Lesser, a strong proponent of expanded, statesponsored health coverage, thinks a big part of the breakthrough problem is parents with kids under 12 — who aren’t yet eligible for the vaccinations. Those kids bring home the illness along with harmless scrapes on their knees.
And of course, as always, we don’t know how many people actually have COVID-19 because folks aren’t seeking out tests. So we’ll never know how many breakthrough infections are in our midst, even if Connecticut is far ahead of just about all the other states in testing.
“We just need a much more robust testing regime,” Lesser said.

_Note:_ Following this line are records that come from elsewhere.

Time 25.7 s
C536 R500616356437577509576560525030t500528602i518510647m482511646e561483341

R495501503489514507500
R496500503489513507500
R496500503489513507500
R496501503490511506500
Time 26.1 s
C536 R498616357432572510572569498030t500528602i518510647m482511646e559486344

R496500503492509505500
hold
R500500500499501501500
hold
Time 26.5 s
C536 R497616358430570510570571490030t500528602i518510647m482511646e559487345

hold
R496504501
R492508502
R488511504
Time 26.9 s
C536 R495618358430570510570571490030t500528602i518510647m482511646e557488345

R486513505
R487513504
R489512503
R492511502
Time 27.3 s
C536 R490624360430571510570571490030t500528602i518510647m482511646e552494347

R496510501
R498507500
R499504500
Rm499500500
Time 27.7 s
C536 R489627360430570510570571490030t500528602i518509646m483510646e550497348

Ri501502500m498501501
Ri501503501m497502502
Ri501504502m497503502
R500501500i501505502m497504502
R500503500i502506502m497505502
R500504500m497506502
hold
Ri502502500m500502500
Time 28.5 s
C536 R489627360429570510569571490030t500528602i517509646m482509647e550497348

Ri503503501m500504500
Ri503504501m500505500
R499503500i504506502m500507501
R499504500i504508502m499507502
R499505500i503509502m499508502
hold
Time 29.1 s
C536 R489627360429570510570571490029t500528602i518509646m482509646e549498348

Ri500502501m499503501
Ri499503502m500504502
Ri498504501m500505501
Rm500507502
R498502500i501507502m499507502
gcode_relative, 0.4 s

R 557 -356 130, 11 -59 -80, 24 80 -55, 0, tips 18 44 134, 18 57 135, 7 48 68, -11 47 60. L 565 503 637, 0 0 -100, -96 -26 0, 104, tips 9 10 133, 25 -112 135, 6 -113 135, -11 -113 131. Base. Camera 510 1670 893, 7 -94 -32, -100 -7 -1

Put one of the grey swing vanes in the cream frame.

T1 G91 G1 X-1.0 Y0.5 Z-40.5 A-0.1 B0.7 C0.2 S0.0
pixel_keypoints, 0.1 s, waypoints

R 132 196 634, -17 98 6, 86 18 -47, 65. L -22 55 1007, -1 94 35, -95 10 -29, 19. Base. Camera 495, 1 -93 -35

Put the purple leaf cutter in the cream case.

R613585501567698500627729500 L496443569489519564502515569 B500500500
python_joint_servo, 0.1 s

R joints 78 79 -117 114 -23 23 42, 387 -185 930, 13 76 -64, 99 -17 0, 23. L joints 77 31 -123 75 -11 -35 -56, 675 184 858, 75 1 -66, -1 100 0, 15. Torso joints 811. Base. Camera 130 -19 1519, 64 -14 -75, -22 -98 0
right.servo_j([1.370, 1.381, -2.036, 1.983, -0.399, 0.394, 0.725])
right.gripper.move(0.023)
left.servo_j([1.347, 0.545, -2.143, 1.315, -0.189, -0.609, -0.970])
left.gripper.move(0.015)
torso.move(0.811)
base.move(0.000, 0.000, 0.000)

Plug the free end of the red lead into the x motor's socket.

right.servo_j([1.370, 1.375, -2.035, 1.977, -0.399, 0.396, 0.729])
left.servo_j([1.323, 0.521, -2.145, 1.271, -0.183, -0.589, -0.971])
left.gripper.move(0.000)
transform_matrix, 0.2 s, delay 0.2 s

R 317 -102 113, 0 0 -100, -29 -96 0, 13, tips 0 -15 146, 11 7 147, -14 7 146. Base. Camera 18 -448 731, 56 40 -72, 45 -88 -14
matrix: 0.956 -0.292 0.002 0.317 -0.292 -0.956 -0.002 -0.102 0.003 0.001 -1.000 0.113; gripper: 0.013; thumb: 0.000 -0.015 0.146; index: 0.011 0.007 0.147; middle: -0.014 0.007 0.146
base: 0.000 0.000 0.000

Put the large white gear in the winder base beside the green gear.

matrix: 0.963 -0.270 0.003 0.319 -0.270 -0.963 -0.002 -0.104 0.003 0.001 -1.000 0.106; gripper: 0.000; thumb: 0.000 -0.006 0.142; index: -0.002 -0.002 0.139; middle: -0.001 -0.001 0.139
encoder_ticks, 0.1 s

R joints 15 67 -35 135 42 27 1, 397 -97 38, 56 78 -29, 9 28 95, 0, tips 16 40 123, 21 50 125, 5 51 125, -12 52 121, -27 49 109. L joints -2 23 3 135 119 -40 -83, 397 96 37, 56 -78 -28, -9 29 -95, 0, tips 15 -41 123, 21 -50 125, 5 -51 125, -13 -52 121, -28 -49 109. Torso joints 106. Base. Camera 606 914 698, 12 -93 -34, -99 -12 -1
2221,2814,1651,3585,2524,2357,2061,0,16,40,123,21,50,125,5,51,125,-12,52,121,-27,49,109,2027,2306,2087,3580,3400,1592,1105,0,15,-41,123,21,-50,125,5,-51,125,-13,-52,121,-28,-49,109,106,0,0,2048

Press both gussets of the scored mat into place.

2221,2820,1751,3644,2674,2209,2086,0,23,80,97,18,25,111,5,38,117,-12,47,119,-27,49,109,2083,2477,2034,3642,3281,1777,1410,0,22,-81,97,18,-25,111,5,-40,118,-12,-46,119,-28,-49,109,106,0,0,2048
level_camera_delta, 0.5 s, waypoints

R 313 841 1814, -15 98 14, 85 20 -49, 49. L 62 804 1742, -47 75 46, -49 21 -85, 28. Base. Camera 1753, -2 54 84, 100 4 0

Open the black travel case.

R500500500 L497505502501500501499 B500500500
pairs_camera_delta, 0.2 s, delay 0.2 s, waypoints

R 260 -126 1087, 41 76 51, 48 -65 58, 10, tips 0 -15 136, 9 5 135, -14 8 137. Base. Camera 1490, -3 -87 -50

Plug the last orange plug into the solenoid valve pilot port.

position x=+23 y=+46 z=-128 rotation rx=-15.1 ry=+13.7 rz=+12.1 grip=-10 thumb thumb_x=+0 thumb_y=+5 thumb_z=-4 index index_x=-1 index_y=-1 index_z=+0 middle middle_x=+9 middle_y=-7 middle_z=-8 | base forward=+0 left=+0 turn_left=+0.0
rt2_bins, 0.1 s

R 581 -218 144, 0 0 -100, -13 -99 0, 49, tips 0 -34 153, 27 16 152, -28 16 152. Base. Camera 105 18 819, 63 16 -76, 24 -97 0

What are the numbers? As of Friday, data the state
DPH showed me reveal that 149 out of every 100,000 Connecticut residents fully vaccinated contracted a case of COVID in the first half of August — well under the 465 out of 100,000 who were not vaccinated and came down with the illness in that same time.
For July, the state’s numbers show COVID cases in 316 of every 100,000 unvaccinated (if you’re using the old Dewey Decimal system, that’s three-tenths of 1 percent) and 85 of every 100,000 who were fully vaccinated.
So, a great deal for the low, low price you pay for the vaccination. There is no national or state-by-state measure of breakthroughs and if you see one, don’t trust it. Every state does things differently.
Hospital numbers show that in recent weeks 25 percent to 30 percent of people sick enough to be admitted were vaccinated. That suggests that although infections in inoculated people may be less severe, they’re not way less severe.
As for cases, it’s actually a bit better than the state reports in favor of vaccinations. By my calculations, using the actual, reported number of people fully vaccinated and the reported number of cases, the first half of August showed 617 cases for every 100,000 unvaccinated and 128 per 100,000 vaccinated, not 149 per 100,000.
In my method, each month shows a similar difference with the state’s figures. But of course, the message is the same: You’re three or four or five or six times safer with the inoculations. Not ten or 20 times safer, like we thought, but safer nonetheless.
There are lots of ways to look at the numbers and lots we still don’t know. In the coming days and weeks, we hope the public health team of Sosa, Geballe, Gifford & Lamont reveal the following: A breakdown of who’s getting the breakthrough cases by age within each month; and by location within the state. Are there many clusters of breakthroughs, like we saw in Provincetown, Mass.?
How about the number of weeks people were vaccinated before they tested positive? That matters a lot as we look at boosters. And, is there a pattern that shows improperly administered doses?
We build this machine as we fly it, nowhere more than in measuring breakthrough infections.